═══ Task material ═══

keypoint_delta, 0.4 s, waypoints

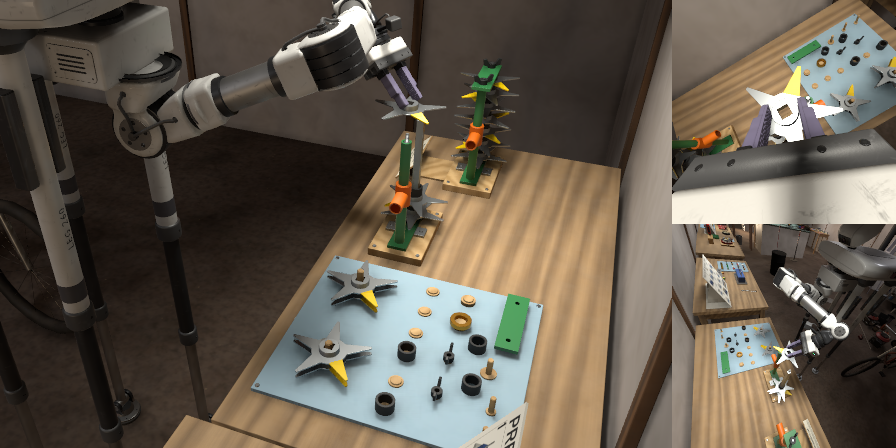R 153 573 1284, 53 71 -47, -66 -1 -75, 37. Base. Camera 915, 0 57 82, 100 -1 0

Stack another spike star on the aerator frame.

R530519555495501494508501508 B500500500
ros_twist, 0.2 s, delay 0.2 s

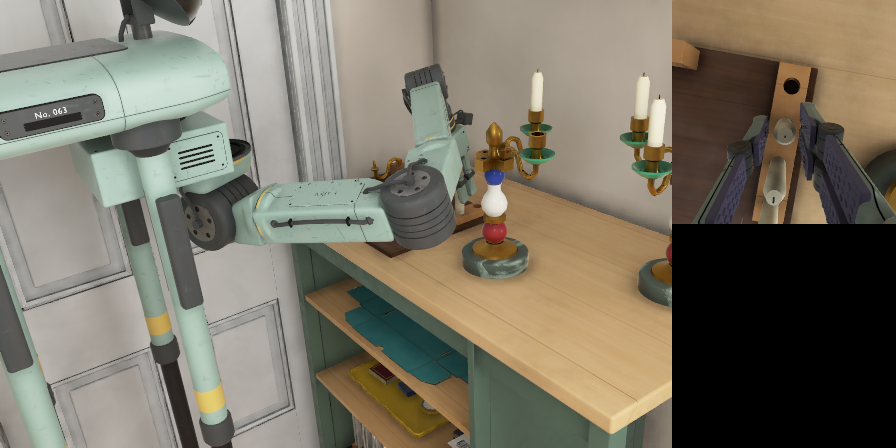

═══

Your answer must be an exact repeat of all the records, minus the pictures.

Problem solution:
keypoint_delta, 0.4 s, waypoints

R 153 573 1284, 53 71 -47, -66 -1 -75, 37. Base. Camera 915, 0 57 82, 100 -1 0

Stack another spike star on the aerator frame.

R530519555495501494508501508 B500500500
ros_twist, 0.2 s, delay 0.2 s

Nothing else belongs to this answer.